No abráis esa puerta

«Diana, hay una persona sentada en la silla junto a usted».

Aquellas palabras resonaron en mi cabeza como si tratara de recuperarme de un shock.

«¿De verdad he dicho yo eso?» me pregunté, todavía aturdido mientras los ojos asombrados de la joven que permanecía sentada al otro lado de la mesa seguían fijos en mí.

Todavía hoy me resulta difícil creer que una persona con mi pragmático y científico pasado pronunciara realmente esas palabras. Sin embargo, habían salido de mi boca exactamente así, de forma instintiva, sin control.

¿Qué estaba diciendo? Puede que efectivamente me estuviera volviendo loco.

Diana era una mujer de unos cuarenta años, no muy alta y con ligero sobrepeso, de cabellos castaños de longitud media, con reflejos rubio ceniza. Llevaba unos pantalones vaqueros y una blusa color albaricoque. Tenía algo especial, quizá fuera la mirada. Estaba allí, en la butaca situada frente a mí, con una persona anciana sentada a su lado. Una persona anciana que solo yo veía.

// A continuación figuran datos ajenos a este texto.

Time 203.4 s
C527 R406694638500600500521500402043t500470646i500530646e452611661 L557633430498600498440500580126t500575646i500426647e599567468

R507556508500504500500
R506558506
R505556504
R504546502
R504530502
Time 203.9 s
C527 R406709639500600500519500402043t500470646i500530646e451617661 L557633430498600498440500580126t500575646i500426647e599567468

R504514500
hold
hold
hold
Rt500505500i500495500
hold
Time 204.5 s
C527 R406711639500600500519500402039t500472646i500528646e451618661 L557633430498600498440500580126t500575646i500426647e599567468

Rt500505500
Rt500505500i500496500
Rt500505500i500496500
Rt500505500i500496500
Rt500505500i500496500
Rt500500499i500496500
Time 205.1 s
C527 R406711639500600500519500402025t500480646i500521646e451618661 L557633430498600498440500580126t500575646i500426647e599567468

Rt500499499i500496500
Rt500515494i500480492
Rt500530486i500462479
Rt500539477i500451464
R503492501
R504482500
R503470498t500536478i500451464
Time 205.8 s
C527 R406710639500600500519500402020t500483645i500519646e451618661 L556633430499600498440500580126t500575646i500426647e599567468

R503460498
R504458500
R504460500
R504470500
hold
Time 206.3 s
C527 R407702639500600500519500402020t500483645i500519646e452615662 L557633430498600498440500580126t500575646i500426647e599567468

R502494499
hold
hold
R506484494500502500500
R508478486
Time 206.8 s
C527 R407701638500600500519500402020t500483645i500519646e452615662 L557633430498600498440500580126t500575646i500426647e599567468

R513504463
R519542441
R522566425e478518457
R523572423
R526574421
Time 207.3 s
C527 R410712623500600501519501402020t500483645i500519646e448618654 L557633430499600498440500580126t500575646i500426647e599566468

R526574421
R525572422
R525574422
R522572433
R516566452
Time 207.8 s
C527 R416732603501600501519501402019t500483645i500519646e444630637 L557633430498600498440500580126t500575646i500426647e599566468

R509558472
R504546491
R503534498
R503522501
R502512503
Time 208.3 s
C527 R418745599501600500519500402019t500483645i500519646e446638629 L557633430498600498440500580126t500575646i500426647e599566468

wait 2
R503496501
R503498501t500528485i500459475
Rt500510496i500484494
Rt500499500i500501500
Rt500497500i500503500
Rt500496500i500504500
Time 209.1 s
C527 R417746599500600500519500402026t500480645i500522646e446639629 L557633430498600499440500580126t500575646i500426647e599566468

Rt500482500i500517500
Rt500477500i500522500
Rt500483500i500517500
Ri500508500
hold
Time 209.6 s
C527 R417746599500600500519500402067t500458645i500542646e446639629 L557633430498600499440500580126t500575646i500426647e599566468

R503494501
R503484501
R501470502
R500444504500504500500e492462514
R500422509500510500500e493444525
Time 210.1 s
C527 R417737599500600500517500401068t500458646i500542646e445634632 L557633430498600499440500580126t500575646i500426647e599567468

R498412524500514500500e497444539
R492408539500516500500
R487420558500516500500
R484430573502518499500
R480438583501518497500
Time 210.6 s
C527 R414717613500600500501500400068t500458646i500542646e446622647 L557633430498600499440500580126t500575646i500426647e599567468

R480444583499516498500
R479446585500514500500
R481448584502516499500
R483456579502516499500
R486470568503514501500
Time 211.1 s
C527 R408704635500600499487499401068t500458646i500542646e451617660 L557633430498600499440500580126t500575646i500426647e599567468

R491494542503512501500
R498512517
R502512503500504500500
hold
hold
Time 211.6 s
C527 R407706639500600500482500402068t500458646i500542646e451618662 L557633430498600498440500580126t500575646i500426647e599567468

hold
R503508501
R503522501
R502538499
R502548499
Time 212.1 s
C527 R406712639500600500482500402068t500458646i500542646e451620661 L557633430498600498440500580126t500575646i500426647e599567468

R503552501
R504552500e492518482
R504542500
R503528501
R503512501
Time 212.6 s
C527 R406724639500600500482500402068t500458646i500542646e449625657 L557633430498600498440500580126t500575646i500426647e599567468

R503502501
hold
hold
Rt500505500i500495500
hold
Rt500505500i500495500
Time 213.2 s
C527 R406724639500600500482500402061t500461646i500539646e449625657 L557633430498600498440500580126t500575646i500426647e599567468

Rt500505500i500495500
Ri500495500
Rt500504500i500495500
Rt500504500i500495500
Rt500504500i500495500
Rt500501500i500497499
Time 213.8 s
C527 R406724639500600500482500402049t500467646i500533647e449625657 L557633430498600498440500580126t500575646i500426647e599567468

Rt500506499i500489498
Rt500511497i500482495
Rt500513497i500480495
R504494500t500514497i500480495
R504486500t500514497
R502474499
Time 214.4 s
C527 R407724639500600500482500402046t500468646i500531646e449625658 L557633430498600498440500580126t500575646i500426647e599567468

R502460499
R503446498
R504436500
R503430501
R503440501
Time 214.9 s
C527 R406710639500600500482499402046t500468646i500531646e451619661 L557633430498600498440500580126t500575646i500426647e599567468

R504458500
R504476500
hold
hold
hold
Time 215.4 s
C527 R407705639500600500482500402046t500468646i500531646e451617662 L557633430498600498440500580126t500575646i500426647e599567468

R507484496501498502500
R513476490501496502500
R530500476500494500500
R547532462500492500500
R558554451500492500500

–¿Cómo es?, preguntó con un hilo de voz.

Me escuché a mí mismo describir a un hombre no muy alto de cabello corto y negro, con una incipiente calvicie en la parte superior de la cabeza. De complexión delgada, vestía una camisa blanca, ligeramente desabrochada, y unos pantalones de tela gris. Sus ojos oscuros y diminutos estaban fijos en Diana, con una mirada tierna.

Aún no había terminado de hablar cuando de repente una lámpara de pie que se encontraba justo detrás de la silla vacía junto a ella se encendió por sí sola. Ambos nos sorprendimos todavía más por aquel inesperado contacto eléctrico.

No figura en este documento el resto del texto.